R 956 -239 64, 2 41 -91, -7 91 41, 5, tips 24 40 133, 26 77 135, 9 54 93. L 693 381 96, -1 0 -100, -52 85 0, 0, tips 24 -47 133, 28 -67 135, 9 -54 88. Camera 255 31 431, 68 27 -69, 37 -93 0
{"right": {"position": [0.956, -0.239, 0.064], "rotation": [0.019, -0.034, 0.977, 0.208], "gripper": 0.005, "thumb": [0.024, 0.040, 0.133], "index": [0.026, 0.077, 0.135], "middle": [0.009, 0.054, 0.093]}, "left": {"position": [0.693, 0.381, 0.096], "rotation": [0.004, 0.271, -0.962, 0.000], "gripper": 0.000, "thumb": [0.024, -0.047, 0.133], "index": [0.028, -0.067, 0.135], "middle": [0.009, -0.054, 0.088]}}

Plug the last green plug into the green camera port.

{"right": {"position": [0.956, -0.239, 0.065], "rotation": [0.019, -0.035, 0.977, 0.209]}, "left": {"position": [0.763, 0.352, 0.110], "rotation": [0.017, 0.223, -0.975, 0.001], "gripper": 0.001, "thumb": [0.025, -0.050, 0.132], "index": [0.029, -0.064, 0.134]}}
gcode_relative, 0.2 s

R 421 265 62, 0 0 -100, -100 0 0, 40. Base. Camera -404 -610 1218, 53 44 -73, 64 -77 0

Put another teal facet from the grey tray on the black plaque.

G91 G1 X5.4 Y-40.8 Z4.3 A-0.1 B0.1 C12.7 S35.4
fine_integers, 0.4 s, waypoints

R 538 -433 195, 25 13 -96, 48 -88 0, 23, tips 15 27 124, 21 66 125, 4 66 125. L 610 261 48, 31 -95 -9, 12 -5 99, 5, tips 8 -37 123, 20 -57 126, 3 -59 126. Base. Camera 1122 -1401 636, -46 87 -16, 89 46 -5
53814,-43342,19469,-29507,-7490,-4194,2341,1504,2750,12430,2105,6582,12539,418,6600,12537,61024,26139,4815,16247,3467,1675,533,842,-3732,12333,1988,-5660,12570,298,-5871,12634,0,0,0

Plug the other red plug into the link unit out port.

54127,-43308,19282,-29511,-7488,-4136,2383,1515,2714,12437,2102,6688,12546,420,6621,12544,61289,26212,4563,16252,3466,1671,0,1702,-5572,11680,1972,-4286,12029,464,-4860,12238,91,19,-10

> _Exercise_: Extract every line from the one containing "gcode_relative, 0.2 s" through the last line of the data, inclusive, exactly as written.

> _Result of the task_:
gcode_relative, 0.2 s

R 421 265 62, 0 0 -100, -100 0 0, 40. Base. Camera -404 -610 1218, 53 44 -73, 64 -77 0

Put another teal facet from the grey tray on the black plaque.

G91 G1 X5.4 Y-40.8 Z4.3 A-0.1 B0.1 C12.7 S35.4
fine_integers, 0.4 s, waypoints

R 538 -433 195, 25 13 -96, 48 -88 0, 23, tips 15 27 124, 21 66 125, 4 66 125. L 610 261 48, 31 -95 -9, 12 -5 99, 5, tips 8 -37 123, 20 -57 126, 3 -59 126. Base. Camera 1122 -1401 636, -46 87 -16, 89 46 -5
53814,-43342,19469,-29507,-7490,-4194,2341,1504,2750,12430,2105,6582,12539,418,6600,12537,61024,26139,4815,16247,3467,1675,533,842,-3732,12333,1988,-5660,12570,298,-5871,12634,0,0,0

Plug the other red plug into the link unit out port.

54127,-43308,19282,-29511,-7488,-4136,2383,1515,2714,12437,2102,6688,12546,420,6621,12544,61289,26212,4563,16252,3466,1671,0,1702,-5572,11680,1972,-4286,12029,464,-4860,12238,91,19,-10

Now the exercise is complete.